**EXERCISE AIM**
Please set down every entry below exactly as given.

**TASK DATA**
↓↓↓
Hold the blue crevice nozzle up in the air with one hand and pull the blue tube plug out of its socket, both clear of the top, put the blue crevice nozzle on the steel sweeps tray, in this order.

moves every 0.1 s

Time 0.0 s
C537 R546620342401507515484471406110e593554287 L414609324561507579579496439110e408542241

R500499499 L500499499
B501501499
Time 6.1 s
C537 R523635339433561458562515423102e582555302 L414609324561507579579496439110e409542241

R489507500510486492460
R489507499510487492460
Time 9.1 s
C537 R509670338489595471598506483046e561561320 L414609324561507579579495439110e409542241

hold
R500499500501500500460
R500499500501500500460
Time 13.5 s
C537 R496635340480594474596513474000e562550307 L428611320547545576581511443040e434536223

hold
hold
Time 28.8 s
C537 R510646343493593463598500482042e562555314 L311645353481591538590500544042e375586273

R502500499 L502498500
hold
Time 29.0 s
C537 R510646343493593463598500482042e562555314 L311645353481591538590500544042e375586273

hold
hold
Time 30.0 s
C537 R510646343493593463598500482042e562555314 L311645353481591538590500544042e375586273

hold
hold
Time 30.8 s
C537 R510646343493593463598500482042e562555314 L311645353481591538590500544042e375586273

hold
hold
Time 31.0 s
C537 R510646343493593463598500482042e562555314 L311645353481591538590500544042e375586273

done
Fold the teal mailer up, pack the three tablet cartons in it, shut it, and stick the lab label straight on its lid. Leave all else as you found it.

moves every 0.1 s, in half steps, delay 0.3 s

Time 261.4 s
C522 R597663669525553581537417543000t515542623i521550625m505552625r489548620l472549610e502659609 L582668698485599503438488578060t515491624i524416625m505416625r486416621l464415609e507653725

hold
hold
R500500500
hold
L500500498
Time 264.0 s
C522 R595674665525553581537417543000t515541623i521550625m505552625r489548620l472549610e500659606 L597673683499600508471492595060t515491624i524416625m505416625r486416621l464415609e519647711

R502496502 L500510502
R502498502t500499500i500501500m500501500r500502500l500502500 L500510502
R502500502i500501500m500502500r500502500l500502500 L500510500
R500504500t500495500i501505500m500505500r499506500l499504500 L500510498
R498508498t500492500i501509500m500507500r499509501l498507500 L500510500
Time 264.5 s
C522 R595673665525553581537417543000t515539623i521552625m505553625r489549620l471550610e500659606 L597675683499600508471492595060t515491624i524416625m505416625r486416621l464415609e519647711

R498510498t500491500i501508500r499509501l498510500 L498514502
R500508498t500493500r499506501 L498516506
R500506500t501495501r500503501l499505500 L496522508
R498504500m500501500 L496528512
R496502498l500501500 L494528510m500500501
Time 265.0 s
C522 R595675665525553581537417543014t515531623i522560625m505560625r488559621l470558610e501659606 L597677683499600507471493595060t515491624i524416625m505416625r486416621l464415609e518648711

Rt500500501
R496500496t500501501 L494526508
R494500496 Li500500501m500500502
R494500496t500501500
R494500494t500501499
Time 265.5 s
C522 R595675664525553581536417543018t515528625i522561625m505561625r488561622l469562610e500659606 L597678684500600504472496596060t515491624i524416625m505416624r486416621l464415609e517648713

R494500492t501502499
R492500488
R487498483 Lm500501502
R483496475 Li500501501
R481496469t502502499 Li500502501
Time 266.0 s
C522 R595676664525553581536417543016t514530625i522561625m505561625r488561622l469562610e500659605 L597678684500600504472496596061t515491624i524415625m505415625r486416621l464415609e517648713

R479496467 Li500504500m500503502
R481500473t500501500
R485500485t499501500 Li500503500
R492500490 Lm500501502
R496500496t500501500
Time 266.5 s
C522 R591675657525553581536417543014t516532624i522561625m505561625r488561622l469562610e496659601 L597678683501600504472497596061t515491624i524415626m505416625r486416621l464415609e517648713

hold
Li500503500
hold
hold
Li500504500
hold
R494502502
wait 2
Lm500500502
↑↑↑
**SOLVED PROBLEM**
Hold the blue crevice nozzle up in the air with one hand and pull the blue tube plug out of its socket, both clear of the top, put the blue crevice nozzle on the steel sweeps tray, in this order.

moves every 0.1 s

Time 0.0 s
C537 R546620342401507515484471406110e593554287 L414609324561507579579496439110e408542241

R500499499 L500499499
B501501499
Time 6.1 s
C537 R523635339433561458562515423102e582555302 L414609324561507579579496439110e409542241

R489507500510486492460
R489507499510487492460
Time 9.1 s
C537 R509670338489595471598506483046e561561320 L414609324561507579579495439110e409542241

hold
R500499500501500500460
R500499500501500500460
Time 13.5 s
C537 R496635340480594474596513474000e562550307 L428611320547545576581511443040e434536223

hold
hold
Time 28.8 s
C537 R510646343493593463598500482042e562555314 L311645353481591538590500544042e375586273

R502500499 L502498500
hold
Time 29.0 s
C537 R510646343493593463598500482042e562555314 L311645353481591538590500544042e375586273

hold
hold
Time 30.0 s
C537 R510646343493593463598500482042e562555314 L311645353481591538590500544042e375586273

hold
hold
Time 30.8 s
C537 R510646343493593463598500482042e562555314 L311645353481591538590500544042e375586273

hold
hold
Time 31.0 s
C537 R510646343493593463598500482042e562555314 L311645353481591538590500544042e375586273

done
Fold the teal mailer up, pack the three tablet cartons in it, shut it, and stick the lab label straight on its lid. Leave all else as you found it.

moves every 0.1 s, in half steps, delay 0.3 s

Time 261.4 s
C522 R597663669525553581537417543000t515542623i521550625m505552625r489548620l472549610e502659609 L582668698485599503438488578060t515491624i524416625m505416625r486416621l464415609e507653725

hold
hold
R500500500
hold
L500500498
Time 264.0 s
C522 R595674665525553581537417543000t515541623i521550625m505552625r489548620l472549610e500659606 L597673683499600508471492595060t515491624i524416625m505416625r486416621l464415609e519647711

R502496502 L500510502
R502498502t500499500i500501500m500501500r500502500l500502500 L500510502
R502500502i500501500m500502500r500502500l500502500 L500510500
R500504500t500495500i501505500m500505500r499506500l499504500 L500510498
R498508498t500492500i501509500m500507500r499509501l498507500 L500510500
Time 264.5 s
C522 R595673665525553581537417543000t515539623i521552625m505553625r489549620l471550610e500659606 L597675683499600508471492595060t515491624i524416625m505416625r486416621l464415609e519647711

R498510498t500491500i501508500r499509501l498510500 L498514502
R500508498t500493500r499506501 L498516506
R500506500t501495501r500503501l499505500 L496522508
R498504500m500501500 L496528512
R496502498l500501500 L494528510m500500501
Time 265.0 s
C522 R595675665525553581537417543014t515531623i522560625m505560625r488559621l470558610e501659606 L597677683499600507471493595060t515491624i524416625m505416625r486416621l464415609e518648711

Rt500500501
R496500496t500501501 L494526508
R494500496 Li500500501m500500502
R494500496t500501500
R494500494t500501499
Time 265.5 s
C522 R595675664525553581536417543018t515528625i522561625m505561625r488561622l469562610e500659606 L597678684500600504472496596060t515491624i524416625m505416624r486416621l464415609e517648713

R494500492t501502499
R492500488
R487498483 Lm500501502
R483496475 Li500501501
R481496469t502502499 Li500502501
Time 266.0 s
C522 R595676664525553581536417543016t514530625i522561625m505561625r488561622l469562610e500659605 L597678684500600504472496596061t515491624i524415625m505415625r486416621l464415609e517648713

R479496467 Li500504500m500503502
R481500473t500501500
R485500485t499501500 Li500503500
R492500490 Lm500501502
R496500496t500501500
Time 266.5 s
C522 R591675657525553581536417543014t516532624i522561625m505561625r488561622l469562610e496659601 L597678683501600504472497596061t515491624i524415626m505416625r486416621l464415609e517648713

hold
Li500503500
hold
hold
Li500504500
hold
R494502502
wait 2
Lm500500502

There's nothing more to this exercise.